The ones who like each other. I mean — Like. Each. Other. They have to remove intertwined palms when the meal arrives. The ones whose morning commutes are filled with desperate chats. Because they haven’t been on the phone with one another for about 9.3 hours.
They make you wanna upchuck your Metamucil, don’t they?
Especially when those losers are your friends.
I get it. Disgusting. Okay, okay, here’s the truth. I’m not kidding anyone. As per usual, this is all about me. Yes, it is me — the near-boomer — who’s acting like a grody teen in love.
“You know we’re really gross, right?” asks my new man. Staring into my eyes so deeply my occipital lobe twitches.
“People would probably puke if they saw us,” I grunt in return.
We are that couple. What are YOU going to do about it? It’s simple. Very simple.
What To Have
The first thing you will need is a tractor-trailer loaded with Imodium or Pepto-Bismol. And a pair of highly tinted sunglasses. Let’s face it, you’re not going to stop these hormonal horndogs from sucking face.
You will also need a shipment’s worth of Resolve. After all, they can’t keep this up forever, can they?
What to Do
First off, the world will look much clearer once the vomiting stops. Ingest as much Imodium or Pepto as possible.

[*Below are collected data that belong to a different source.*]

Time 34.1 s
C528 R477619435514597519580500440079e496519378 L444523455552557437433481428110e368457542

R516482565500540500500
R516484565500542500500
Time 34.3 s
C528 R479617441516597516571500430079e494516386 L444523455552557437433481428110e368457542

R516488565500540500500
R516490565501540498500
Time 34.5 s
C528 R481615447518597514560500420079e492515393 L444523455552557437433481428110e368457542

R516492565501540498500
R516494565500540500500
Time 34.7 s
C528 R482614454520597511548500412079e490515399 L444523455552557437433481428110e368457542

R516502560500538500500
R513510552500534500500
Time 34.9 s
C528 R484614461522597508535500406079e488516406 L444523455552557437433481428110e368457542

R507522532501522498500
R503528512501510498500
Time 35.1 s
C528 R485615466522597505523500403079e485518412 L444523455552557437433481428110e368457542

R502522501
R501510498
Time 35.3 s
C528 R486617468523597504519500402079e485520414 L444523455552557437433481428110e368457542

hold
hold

Then consider that the simplest answer is putting a hit out on them. But let’s be realistic. Assassins are costly. Botched offings make for messy jailtime. Ditching them as pals is, of course, an option. But #FindingAdultFriends isn’t an easy feat at your age.

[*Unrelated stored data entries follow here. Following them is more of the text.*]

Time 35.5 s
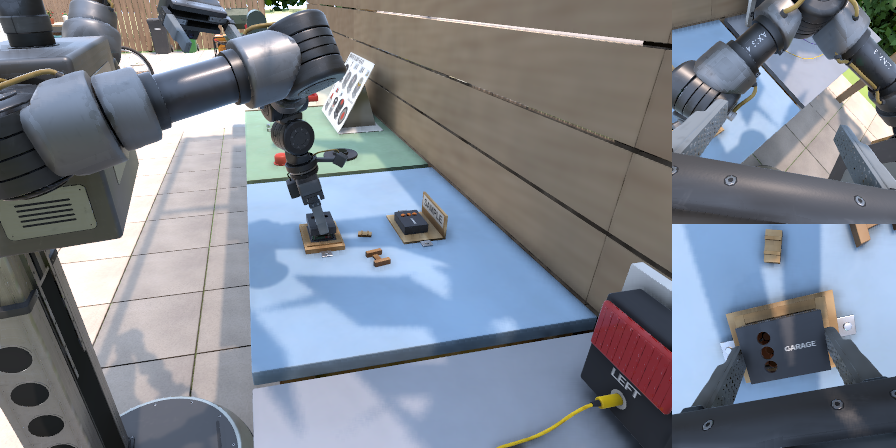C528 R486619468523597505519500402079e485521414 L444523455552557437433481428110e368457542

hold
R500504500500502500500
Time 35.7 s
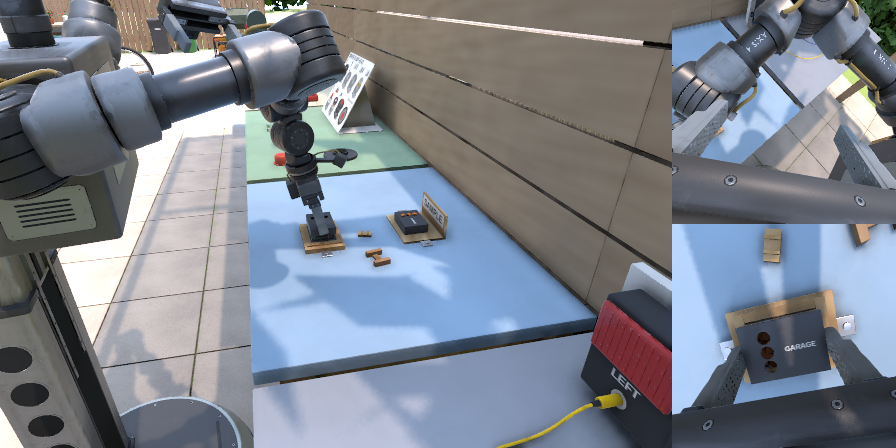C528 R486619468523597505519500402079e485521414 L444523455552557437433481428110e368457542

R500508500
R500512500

It’s important to keep in mind m̶e̶ ̶a̶n̶d̶ ̶m̶y̶ ̶s̶t̶u̶d̶m̶u̶f̶f̶i̶n̶ that couple probably doesn’t aim for offensive. They’re likely “just in their own world and focused on each other”.

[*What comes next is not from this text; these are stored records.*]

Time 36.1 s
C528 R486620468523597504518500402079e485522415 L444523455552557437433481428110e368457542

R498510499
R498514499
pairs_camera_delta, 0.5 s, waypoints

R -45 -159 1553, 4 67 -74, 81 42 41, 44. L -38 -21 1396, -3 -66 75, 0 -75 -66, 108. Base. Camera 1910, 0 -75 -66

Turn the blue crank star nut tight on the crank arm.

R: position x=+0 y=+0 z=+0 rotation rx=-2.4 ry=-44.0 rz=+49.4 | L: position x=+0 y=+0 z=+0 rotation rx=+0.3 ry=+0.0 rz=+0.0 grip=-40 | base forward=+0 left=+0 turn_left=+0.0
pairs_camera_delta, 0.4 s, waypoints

Christen A. Johnson suggests setting clear boundaries. Say, “I’m glad you two are happy, and it’s nice to see you two in love, but it would be great if you could cool it a little bit, so that I’m not talking while you’re all over each other.”
Or, alternatively, she advises joking.
“Hey you guys, there’s a good hotel down the street; can I help you finance it?”
What to do is simple. Very simple. Either ignore their rubouts. Or finance one. Your choice. You’re a strong person. You’ve got this.
Takeaways
Some couples are more appalling than lip-encrusted Imodium residue. But I̶’̶m̶ ̶y̶o̶u̶r̶ ̶f̶r̶i̶e̶n̶d̶ they’re your friends and they’re happy, dammit. So kill them or don’t. Ignore them or don’t. Watch them kiss each other underwater between their 66 and 67th text. Or don’t.
Just make sure you get that vomiting under control. Dehydration is worse than PDAs.
©Jennifer J. McDougall 2022
Listen, Dude. That one’s dedicated to you. Gag.